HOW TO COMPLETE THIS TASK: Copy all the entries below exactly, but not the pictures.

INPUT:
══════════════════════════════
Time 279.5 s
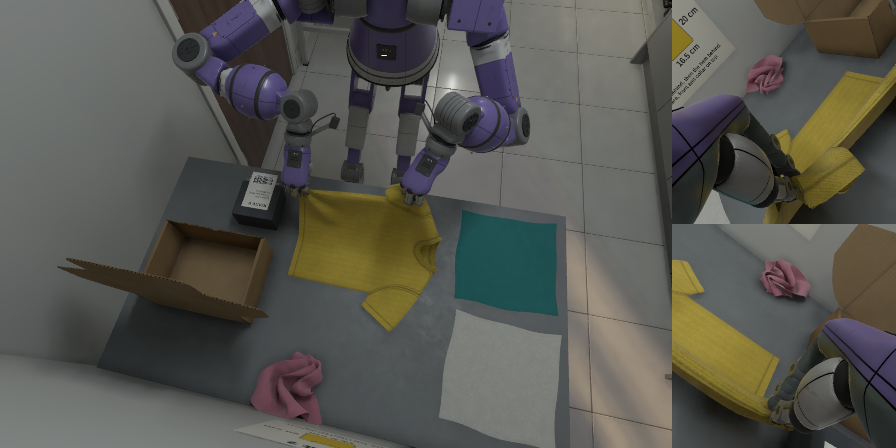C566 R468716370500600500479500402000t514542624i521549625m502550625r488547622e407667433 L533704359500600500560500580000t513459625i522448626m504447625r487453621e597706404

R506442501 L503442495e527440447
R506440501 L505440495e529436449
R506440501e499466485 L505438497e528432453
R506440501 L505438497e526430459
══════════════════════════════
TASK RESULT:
Time 279.5 s
C566 R468716370500600500479500402000t514542624i521549625m502550625r488547622e407667433 L533704359500600500560500580000t513459625i522448626m504447625r487453621e597706404

R506442501 L503442495e527440447
R506440501 L505440495e529436449
R506440501e499466485 L505438497e528432453
R506440501 L505438497e526430459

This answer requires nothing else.